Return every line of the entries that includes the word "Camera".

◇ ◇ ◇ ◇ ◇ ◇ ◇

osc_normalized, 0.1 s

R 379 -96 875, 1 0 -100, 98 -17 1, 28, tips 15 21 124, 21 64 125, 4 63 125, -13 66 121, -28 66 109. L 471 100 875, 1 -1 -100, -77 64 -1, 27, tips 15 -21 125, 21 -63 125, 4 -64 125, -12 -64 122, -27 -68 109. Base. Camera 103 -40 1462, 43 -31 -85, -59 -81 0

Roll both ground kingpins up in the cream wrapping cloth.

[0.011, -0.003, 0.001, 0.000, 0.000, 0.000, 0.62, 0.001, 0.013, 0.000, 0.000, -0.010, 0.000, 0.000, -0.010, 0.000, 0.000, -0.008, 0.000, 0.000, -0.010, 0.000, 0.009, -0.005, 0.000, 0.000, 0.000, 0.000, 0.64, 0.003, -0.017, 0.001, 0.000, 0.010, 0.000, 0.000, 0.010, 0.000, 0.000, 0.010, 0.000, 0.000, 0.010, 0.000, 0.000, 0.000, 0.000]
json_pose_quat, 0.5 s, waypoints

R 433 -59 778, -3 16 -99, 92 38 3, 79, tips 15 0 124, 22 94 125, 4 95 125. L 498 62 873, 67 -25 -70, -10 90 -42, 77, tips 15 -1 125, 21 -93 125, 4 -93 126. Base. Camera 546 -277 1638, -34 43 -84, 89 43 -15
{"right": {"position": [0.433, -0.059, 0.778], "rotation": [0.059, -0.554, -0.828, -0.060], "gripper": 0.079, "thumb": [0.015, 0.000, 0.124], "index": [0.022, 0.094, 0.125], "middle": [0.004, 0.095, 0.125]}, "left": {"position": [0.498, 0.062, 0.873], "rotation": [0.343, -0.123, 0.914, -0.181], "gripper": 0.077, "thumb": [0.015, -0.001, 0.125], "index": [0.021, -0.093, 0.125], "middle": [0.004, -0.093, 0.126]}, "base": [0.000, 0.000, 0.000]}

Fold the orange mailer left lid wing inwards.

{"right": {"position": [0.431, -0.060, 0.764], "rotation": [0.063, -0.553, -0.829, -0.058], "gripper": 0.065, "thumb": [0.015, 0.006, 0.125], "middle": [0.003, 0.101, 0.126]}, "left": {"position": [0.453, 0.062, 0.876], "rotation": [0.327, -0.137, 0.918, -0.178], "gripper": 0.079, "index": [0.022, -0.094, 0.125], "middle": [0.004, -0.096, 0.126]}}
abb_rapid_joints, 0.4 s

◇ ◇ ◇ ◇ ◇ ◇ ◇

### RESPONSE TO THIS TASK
R 379 -96 875, 1 0 -100, 98 -17 1, 28, tips 15 21 124, 21 64 125, 4 63 125, -13 66 121, -28 66 109. L 471 100 875, 1 -1 -100, -77 64 -1, 27, tips 15 -21 125, 21 -63 125, 4 -64 125, -12 -64 122, -27 -68 109. Base. Camera 103 -40 1462, 43 -31 -85, -59 -81 0
R 433 -59 778, -3 16 -99, 92 38 3, 79, tips 15 0 124, 22 94 125, 4 95 125. L 498 62 873, 67 -25 -70, -10 90 -42, 77, tips 15 -1 125, 21 -93 125, 4 -93 126. Base. Camera 546 -277 1638, -34 43 -84, 89 43 -15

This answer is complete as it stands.